E foi o que me trouxe a tentar escrever a continuação do título.
O "2".
Uma continuação do "1".
E a menção a um 'sentido' foi que me pôs a pensar.
A necessidade de um sentido para isso tudo aqui. Um propósito, um plano, como boa parte das religiões põe a acreditar. É um impulso muito forte este. E a minha compreensão do buddhadhamma, até aqui, me faz confiar intensamente no Buddha por que entendo que ele afirmou muito claramente que não há sentido algum! As coisas surgem e cessam muito veloz e ininterruptamente sem qualquer propósito a não ser surgir e cessar e ponto final.
Ou não.
Ponto final, não. Há dukkha. A dor de querer existir numa realidade que é puro movimento. E, talvez, a dor de buscar um sentido no que é pura manifestação. Dois quereres intrinsecamente atados.
E a mim, o Buddha diz que precisamos fazer as pazes com a falta. Cair. Nos manter conscientes da queda sem sentido que é como as coisas são.
Será que dá para vislumbrar um sentido nisso? O sentido da vida é o Despertar para a falta de sentido?
Não sei.
Mas sei que é preciso um Buddha, um Desperto que nos aponte a realidade e nos mostre como conhecê-la.  De outra forma o surgir é só surgir, o cessar é só cessar e não nos damos conta disso. Permanecer neste processo não dá qualquer sentido.
Duro de aceitar.
Dukkha de aceitar.
Aceitar pode não ser o sentido. Mas liberta.
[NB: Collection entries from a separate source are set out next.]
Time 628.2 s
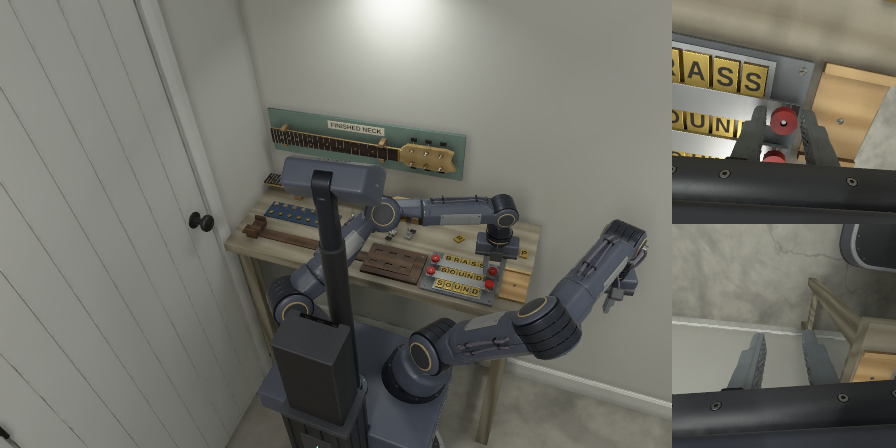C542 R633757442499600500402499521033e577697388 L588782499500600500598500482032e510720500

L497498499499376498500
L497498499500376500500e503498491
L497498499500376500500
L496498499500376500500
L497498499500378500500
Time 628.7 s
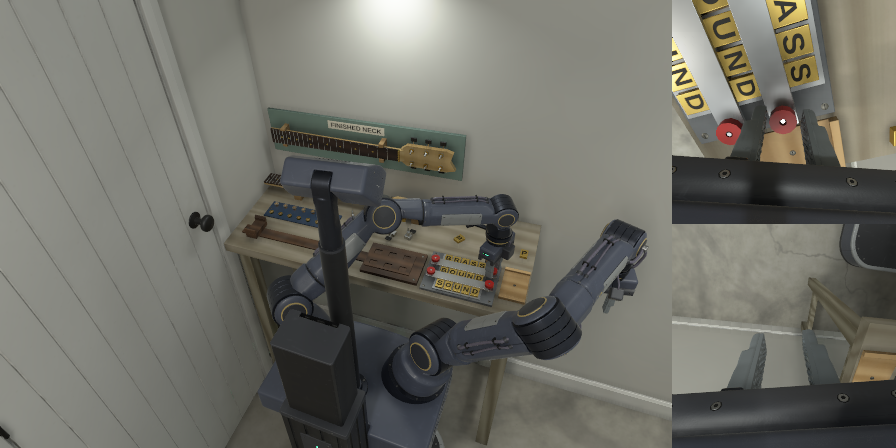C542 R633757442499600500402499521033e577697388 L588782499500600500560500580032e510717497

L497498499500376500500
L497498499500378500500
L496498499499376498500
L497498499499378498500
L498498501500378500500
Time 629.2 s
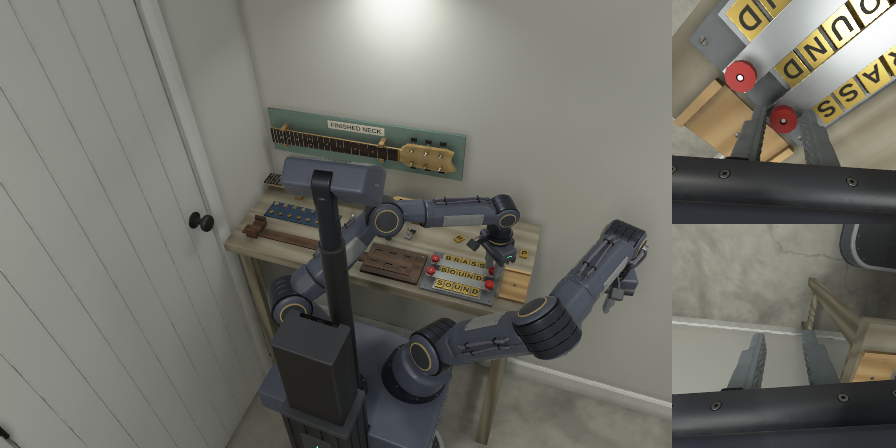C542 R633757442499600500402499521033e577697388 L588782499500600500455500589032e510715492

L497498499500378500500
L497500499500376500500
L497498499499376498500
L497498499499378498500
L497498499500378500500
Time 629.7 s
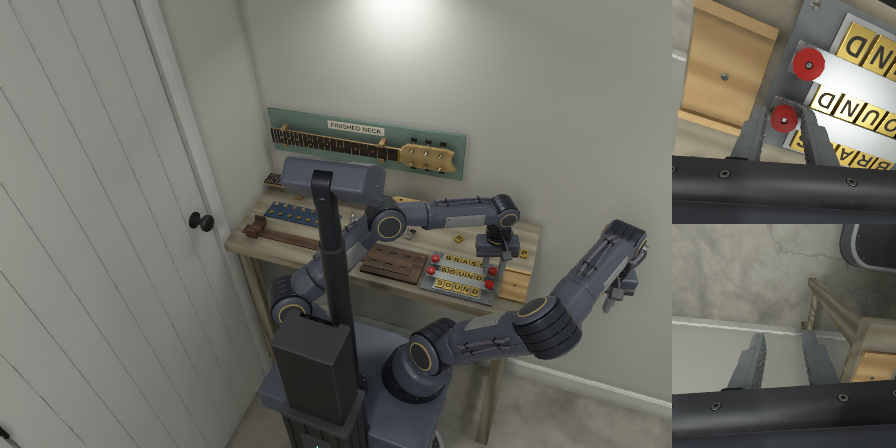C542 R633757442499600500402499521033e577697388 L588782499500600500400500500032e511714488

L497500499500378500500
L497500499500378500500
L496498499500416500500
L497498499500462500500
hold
segunda-feira, 3 de outubro de 2011

ha!... grande novidade...!

Deveria ter escrito antes. Já faz algum tempo que estou remoendo estes pensamentos e este texto saiu agora e agora eu vou escrever nenhuma novidade. 
Como sempre, aliás. 
Mas, na verdade, acho que quem quer novidade não deve passar em blog buddhista. E muito menos por este aqui. As atenções por este caminho aqui estão muito mais voltadas para o velho, o antigo, o fim, a perda, a separação, a cessação, a morte, enfim, para os outros cinquenta por cento do processo de existir. Aqueles que a gente evita. Somos bípedes tentando caminhar com um pé só: um passo é o surgir o outro é o cessar. Mas queremos andar só usando o surgir, quando usamos o cessar, costuma ser de leve, rapidinho e de olhos meio fechados. Resulta em tropeço e queda, talvez. 
E tentamos cair com o surgir bem firme no solo.
Mas como eu começava a dizer, aquilo sobre o que eu deveria ter escrito, é que uma das coisas que me trouxeram ao theravada, ou ao buddhismo registrado nos suttas em pali, foi sati. Esta palavrinha, quando a ouvi (ou li) pela primeira vez, não me lembro onde nem como, reverberou em alguma coisa aqui por dentro. Ruminava e ruminava e buscava encontrar uma explanação sobre aquela palavrinha tão interessante. Uma vez perguntei a um monge ordenado numa das tradições tibetanas: "como é este negócio da atenção plena?" e ele abordou pelo lado da tomada dos preceitos e tal, que tomar os preceitos ajudava a manter a mente alerta e tal e não foi a resposta que resolveu plenamente o meu problema. Eu achava que tinha mais na tal de sati
E segui insatisfeito e procurando.
Achei o theravada: sati! Aqui se fala de sati! E achei o satipatthana sutta! Deleitei-me neste sutta. Sem apreender muita coisa na época, e tenho muito ainda que estudar, ler e refletir, praticar, enfim... Mas foi o grande momento para o meu caminhar. 
Quando eu li o Buddha dizendo que precisamos manter a plena atenção ao urinar e defecar, esta frase causou mais impacto na minha mente do que qualquer mantra sagrado que já houvesse recitado, qualquer instrução sobre a radiância da mente original que tivesse ouvido, qualquer descrição de reinos acessados por jhanas profundos... Foi um potente "ISSO! É ISSO! É POR AQUI A TRANSCENDÊNCIA QUE EU PROCURO".
E assim está sendo a minha busca. Neste corpo, nesta mente. Nas coisas ordinárias e comuns. Na morte nossa de cada dia. No relaxar a mente e ver o mundo acabando. Tentando levantar e caminhar com os dois pés, o surgir e o cessar. Enfim.

***

dia desses um kalyanamitta me disse: "e aí, quando vai montar seu grupo de estudo? para falar de dukkha, dukkha e dukkha? (rsrs)"
"iiih... hehehe... ninguém gosta de ouvir sobre dukkha!"